Divisive normalization, as a functional form, has been used by neuroscientists for over two decades to model how neural data, and, in particular, the neurally measurable subjective value function, determines choices. However, whether neural data can be precisely predicted (identified cardinally) from choices has not yet been addressed. For neuroscientists, this has proven to be a stark limitation, since it has meant neural observables have only been inferred from choice via the fitting of arbitrary functional forms to choice data. In this paper, we prove a result showing that choice data alone can be used to uniquely specify neural observables within the framework of the normalization model. In other words, we show there is a one-to-one relationship between neural and choice observables.

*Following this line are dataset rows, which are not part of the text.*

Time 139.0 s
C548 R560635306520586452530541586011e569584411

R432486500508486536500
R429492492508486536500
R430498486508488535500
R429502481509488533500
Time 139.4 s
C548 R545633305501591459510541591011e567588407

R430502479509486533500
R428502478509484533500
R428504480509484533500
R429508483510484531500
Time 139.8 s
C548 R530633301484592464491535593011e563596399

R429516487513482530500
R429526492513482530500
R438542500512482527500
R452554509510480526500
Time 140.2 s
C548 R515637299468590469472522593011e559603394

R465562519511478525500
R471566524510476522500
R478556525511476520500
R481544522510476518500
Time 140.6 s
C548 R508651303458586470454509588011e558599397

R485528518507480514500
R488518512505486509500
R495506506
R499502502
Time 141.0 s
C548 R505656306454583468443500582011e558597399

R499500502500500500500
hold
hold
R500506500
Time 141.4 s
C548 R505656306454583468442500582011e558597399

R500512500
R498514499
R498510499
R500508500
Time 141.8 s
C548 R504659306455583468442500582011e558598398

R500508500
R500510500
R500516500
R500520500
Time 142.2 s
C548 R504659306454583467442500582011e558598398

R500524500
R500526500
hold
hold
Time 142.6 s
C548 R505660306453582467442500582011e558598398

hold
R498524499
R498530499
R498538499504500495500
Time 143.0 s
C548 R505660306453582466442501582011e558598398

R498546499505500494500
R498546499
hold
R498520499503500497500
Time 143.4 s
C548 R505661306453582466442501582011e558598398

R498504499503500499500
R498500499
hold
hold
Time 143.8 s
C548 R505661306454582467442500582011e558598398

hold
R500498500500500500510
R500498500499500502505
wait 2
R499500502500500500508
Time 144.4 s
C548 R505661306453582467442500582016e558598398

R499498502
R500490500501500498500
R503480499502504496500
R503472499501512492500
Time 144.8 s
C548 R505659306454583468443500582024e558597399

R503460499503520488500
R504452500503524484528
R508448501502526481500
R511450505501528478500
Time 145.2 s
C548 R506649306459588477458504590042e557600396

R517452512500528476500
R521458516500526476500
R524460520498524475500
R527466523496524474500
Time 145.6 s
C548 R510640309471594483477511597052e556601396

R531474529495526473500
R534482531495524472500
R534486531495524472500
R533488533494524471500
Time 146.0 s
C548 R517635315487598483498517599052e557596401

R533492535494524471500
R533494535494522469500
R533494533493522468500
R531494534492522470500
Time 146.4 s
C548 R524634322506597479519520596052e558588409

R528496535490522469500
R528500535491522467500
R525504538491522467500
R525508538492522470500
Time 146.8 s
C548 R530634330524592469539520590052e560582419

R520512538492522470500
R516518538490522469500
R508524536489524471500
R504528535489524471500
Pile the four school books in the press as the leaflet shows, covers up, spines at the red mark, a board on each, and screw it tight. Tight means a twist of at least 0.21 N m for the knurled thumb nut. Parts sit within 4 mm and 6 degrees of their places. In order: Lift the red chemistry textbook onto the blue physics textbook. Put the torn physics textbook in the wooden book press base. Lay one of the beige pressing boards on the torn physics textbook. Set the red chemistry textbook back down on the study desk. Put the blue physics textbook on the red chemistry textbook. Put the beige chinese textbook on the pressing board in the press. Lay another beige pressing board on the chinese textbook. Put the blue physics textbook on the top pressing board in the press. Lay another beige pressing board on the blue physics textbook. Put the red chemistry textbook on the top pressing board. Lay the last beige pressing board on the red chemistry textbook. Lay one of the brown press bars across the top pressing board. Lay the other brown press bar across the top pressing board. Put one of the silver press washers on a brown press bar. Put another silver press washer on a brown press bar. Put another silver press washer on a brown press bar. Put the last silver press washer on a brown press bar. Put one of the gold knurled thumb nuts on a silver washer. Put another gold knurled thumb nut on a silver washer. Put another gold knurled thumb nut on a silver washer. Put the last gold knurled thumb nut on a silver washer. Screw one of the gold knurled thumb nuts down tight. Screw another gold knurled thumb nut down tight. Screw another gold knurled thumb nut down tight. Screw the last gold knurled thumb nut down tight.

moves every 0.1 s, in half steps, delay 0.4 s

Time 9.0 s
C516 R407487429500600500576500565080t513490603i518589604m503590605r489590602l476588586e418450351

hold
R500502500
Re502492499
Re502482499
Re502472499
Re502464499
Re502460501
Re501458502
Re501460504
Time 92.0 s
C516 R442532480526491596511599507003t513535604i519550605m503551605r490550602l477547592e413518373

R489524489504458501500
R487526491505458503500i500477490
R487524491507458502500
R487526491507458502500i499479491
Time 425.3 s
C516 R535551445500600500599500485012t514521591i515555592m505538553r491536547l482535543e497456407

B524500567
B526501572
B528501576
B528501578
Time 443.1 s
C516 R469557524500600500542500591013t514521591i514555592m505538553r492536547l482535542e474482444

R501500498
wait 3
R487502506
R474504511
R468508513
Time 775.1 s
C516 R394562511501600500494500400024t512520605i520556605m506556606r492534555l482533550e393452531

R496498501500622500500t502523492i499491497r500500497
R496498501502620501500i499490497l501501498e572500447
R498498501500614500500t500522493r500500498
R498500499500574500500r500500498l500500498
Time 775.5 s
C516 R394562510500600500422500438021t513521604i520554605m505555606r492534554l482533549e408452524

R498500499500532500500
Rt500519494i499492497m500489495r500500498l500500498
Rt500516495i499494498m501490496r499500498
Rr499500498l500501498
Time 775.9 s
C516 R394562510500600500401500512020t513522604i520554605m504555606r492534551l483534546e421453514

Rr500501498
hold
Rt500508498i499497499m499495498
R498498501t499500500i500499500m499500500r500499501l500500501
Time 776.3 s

This result is important to empirical neuroscientists, since it allows for novel and precise predictions which link neural and choice data. We believe that this result is also important for economists working only with choice data, since it allows the application of insights from neural analysis without neural data. For example, it has been suggested that the subjective value function can be used as a direct measure of welfare and happiness (Glimcher, 2011; Loewenstein et al., 2008). Without taking any stance on this controversial question, we merely point out that the one-to-one relationship we establish means that this measurement can be made from choice data alone – and it suggests that inter-individual comparisons may also be possible. We prove the one-to-one relationship as a corollary to our more general uniqueness result that shows that the parameters of the divisive normalization model are behaviorally identified up to a multiplicative scaling. This level of identification is similar to other theories of stochastic choice, such as the Luce rule, and is enough to rank the alternatives by their values and to rank the choice sets by the expected value the agent receives when facing that set.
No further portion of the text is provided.